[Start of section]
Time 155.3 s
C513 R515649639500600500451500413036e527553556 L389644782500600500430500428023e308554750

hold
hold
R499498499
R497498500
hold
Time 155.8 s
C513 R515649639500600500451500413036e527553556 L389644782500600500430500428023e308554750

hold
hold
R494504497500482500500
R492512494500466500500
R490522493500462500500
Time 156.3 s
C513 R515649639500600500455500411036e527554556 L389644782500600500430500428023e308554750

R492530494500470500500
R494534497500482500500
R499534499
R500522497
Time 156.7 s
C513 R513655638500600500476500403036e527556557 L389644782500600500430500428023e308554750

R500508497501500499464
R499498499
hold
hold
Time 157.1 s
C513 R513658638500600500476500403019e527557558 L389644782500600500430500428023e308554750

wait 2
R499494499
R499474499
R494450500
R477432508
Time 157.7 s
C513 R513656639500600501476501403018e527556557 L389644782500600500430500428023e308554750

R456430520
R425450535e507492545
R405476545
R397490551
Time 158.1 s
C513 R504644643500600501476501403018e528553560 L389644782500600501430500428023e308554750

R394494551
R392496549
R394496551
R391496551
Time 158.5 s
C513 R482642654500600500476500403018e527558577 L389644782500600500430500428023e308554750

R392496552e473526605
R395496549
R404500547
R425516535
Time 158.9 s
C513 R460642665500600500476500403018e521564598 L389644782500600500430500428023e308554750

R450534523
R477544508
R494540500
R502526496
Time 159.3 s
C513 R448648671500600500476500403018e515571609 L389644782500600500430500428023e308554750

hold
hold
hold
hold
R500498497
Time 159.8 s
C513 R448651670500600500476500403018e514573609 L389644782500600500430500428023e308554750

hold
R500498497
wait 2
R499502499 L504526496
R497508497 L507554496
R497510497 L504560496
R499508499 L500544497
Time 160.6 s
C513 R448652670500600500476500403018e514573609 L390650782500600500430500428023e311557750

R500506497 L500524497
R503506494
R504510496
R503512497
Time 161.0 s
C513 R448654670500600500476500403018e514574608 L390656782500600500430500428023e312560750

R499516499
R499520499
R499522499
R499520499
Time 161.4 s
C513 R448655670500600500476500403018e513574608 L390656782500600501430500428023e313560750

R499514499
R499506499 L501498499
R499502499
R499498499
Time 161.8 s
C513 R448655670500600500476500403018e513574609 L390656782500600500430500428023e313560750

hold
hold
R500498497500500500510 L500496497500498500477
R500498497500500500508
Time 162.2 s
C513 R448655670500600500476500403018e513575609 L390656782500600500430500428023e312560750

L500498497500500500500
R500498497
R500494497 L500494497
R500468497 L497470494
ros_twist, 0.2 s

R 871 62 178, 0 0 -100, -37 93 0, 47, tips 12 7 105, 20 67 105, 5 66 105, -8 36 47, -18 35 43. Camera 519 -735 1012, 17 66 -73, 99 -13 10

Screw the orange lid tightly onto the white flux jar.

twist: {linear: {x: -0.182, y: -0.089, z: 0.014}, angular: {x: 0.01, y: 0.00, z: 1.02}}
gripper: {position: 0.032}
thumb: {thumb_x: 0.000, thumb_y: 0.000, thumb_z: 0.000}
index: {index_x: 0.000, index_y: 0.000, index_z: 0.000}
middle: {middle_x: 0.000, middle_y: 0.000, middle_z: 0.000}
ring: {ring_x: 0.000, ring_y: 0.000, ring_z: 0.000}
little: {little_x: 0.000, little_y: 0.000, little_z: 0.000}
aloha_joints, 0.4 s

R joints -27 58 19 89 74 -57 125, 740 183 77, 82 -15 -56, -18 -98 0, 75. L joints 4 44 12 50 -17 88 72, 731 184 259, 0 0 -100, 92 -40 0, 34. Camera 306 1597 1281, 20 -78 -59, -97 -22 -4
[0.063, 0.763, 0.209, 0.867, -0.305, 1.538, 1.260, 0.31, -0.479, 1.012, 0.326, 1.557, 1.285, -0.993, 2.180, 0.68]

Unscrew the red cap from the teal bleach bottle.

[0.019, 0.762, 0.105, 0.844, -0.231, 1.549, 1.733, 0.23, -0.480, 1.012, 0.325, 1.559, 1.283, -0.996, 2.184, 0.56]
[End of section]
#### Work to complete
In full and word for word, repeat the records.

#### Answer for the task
Time 155.3 s
C513 R515649639500600500451500413036e527553556 L389644782500600500430500428023e308554750

hold
hold
R499498499
R497498500
hold
Time 155.8 s
C513 R515649639500600500451500413036e527553556 L389644782500600500430500428023e308554750

hold
hold
R494504497500482500500
R492512494500466500500
R490522493500462500500
Time 156.3 s
C513 R515649639500600500455500411036e527554556 L389644782500600500430500428023e308554750

R492530494500470500500
R494534497500482500500
R499534499
R500522497
Time 156.7 s
C513 R513655638500600500476500403036e527556557 L389644782500600500430500428023e308554750

R500508497501500499464
R499498499
hold
hold
Time 157.1 s
C513 R513658638500600500476500403019e527557558 L389644782500600500430500428023e308554750

wait 2
R499494499
R499474499
R494450500
R477432508
Time 157.7 s
C513 R513656639500600501476501403018e527556557 L389644782500600500430500428023e308554750

R456430520
R425450535e507492545
R405476545
R397490551
Time 158.1 s
C513 R504644643500600501476501403018e528553560 L389644782500600501430500428023e308554750

R394494551
R392496549
R394496551
R391496551
Time 158.5 s
C513 R482642654500600500476500403018e527558577 L389644782500600500430500428023e308554750

R392496552e473526605
R395496549
R404500547
R425516535
Time 158.9 s
C513 R460642665500600500476500403018e521564598 L389644782500600500430500428023e308554750

R450534523
R477544508
R494540500
R502526496
Time 159.3 s
C513 R448648671500600500476500403018e515571609 L389644782500600500430500428023e308554750

hold
hold
hold
hold
R500498497
Time 159.8 s
C513 R448651670500600500476500403018e514573609 L389644782500600500430500428023e308554750

hold
R500498497
wait 2
R499502499 L504526496
R497508497 L507554496
R497510497 L504560496
R499508499 L500544497
Time 160.6 s
C513 R448652670500600500476500403018e514573609 L390650782500600500430500428023e311557750

R500506497 L500524497
R503506494
R504510496
R503512497
Time 161.0 s
C513 R448654670500600500476500403018e514574608 L390656782500600500430500428023e312560750

R499516499
R499520499
R499522499
R499520499
Time 161.4 s
C513 R448655670500600500476500403018e513574608 L390656782500600501430500428023e313560750

R499514499
R499506499 L501498499
R499502499
R499498499
Time 161.8 s
C513 R448655670500600500476500403018e513574609 L390656782500600500430500428023e313560750

hold
hold
R500498497500500500510 L500496497500498500477
R500498497500500500508
Time 162.2 s
C513 R448655670500600500476500403018e513575609 L390656782500600500430500428023e312560750

L500498497500500500500
R500498497
R500494497 L500494497
R500468497 L497470494
ros_twist, 0.2 s

R 871 62 178, 0 0 -100, -37 93 0, 47, tips 12 7 105, 20 67 105, 5 66 105, -8 36 47, -18 35 43. Camera 519 -735 1012, 17 66 -73, 99 -13 10

Screw the orange lid tightly onto the white flux jar.

twist: {linear: {x: -0.182, y: -0.089, z: 0.014}, angular: {x: 0.01, y: 0.00, z: 1.02}}
gripper: {position: 0.032}
thumb: {thumb_x: 0.000, thumb_y: 0.000, thumb_z: 0.000}
index: {index_x: 0.000, index_y: 0.000, index_z: 0.000}
middle: {middle_x: 0.000, middle_y: 0.000, middle_z: 0.000}
ring: {ring_x: 0.000, ring_y: 0.000, ring_z: 0.000}
little: {little_x: 0.000, little_y: 0.000, little_z: 0.000}
aloha_joints, 0.4 s

R joints -27 58 19 89 74 -57 125, 740 183 77, 82 -15 -56, -18 -98 0, 75. L joints 4 44 12 50 -17 88 72, 731 184 259, 0 0 -100, 92 -40 0, 34. Camera 306 1597 1281, 20 -78 -59, -97 -22 -4
[0.063, 0.763, 0.209, 0.867, -0.305, 1.538, 1.260, 0.31, -0.479, 1.012, 0.326, 1.557, 1.285, -0.993, 2.180, 0.68]

Unscrew the red cap from the teal bleach bottle.

[0.019, 0.762, 0.105, 0.844, -0.231, 1.549, 1.733, 0.23, -0.480, 1.012, 0.325, 1.559, 1.283, -0.996, 2.184, 0.56]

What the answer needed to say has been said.